What NOT To Do: Lodging Disasters


These mistakes travel bloggers make talk about mistakes made around language barriers and cultural misunderstandings. This is a four-part series in collaboration with fellow travel bloggers. Follow the links at the end to read about language barriers and cultural misunderstandings, medical misadventures, attention errors, and my biggest travel mistakes.

Sleeping in a Park

A story from: Travel Collecting

This mistake to avoid while traveling occured in Spain. I arrived in Pamplona, Spain for the Running of the Bulls without a hotel or hostel reservation. Not surprisingly in retrospect, everything in town was totally booked out. Fortunately, they had it set up so that you could check luggage at the train station, so I left everything except my camera, cash and passport there, figuring I’d sleep in a park. However, the city was wise to that and trucks came by every few hours throughout the night and watered the lawns of the inner-city parks to discourage people sleeping on them.

After two days of sleep exhaustion, I went to a park a little out of town and managed to get a few hours’ sleep. Unfortunately, on my way back into town at 5:00 am all alone, I was surrounded by a group of teenagers and mugged at knife point and had my camera stolen. The good news? I ran with the bulls and didn’t get gored!

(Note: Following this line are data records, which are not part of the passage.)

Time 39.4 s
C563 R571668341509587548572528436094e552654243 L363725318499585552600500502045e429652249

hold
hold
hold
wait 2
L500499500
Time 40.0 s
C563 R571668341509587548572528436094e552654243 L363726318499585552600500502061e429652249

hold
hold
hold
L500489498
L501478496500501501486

Some of the biggest travel problems and most common travel mistakes come for lodging issues. There are many mistakes travel bloggers make related to lodging, and forgetting to reserve a hotel is just one of them. A bed of grass is definitely not as comfortable as a bed in a hotel room!

Perhaps not the most comfortable sleeping place.


By Three Minutes

A story from: Phila Travel Girl

I’ve had many travel frustrations when my friend was meeting me on the road after I lost my job and ran away to Europe for three months. We met in the Malta airport, gave the taxi driver an extra twenty euro to drive like an F1 driver to the ferry terminal. We missed the ferry by three minutes and watched it pull away sailing to the island of Gozo. We arrived late and exhausted to the island and our Airbnb.

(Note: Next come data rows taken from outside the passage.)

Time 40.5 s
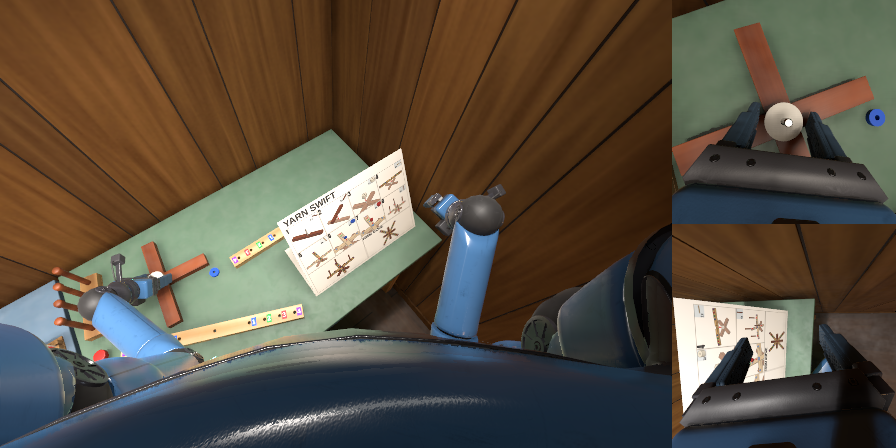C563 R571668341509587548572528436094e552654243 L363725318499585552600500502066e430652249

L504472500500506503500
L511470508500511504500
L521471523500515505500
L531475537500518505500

In the morning, my friend woke up covered in bug bites and explored (and documented) the filthy house. On day two, I tripped on one of the loose  steps and ended up in the ER with a fractured foot. We fled to a five star hotel on the island to hit reset on the vacation. When we left the hotel, the car battery was dead. All we could do was laugh in the parking lot. This was our first vacation together after a long distance friendship of nearly twenty years, separated by a large pond — him in the U.K. and me in the U.S. We barely survived the first four days together and had two weeks left.

We arrived at our house rental broken people only to realize the house faced the church bells and the bells would ring every fifteen minutes to tell time with special  extended medley at 5:45 a.m. and 6:17 p.m. If nothing else, we laughed on this very memorable holiday.

Travel mistakes to avoid: not giving yourself enough time to get from point A to point B. This is a very common travel mistake that leads to many travel frustrations. There's nothing more frustrating than missing your ferry by just a couple minutes, and having to watch it sail away without you. Avoid these common travel mistakes by giving yourself more time.


My Host Was a Criminal

A story from: Ross The Explorer

One of the many mistakes travel bloggers make: taking odd jobs because they ran out of money. This is my epic travel fail story about ending up working for a boss who could genuinely be described as criminal.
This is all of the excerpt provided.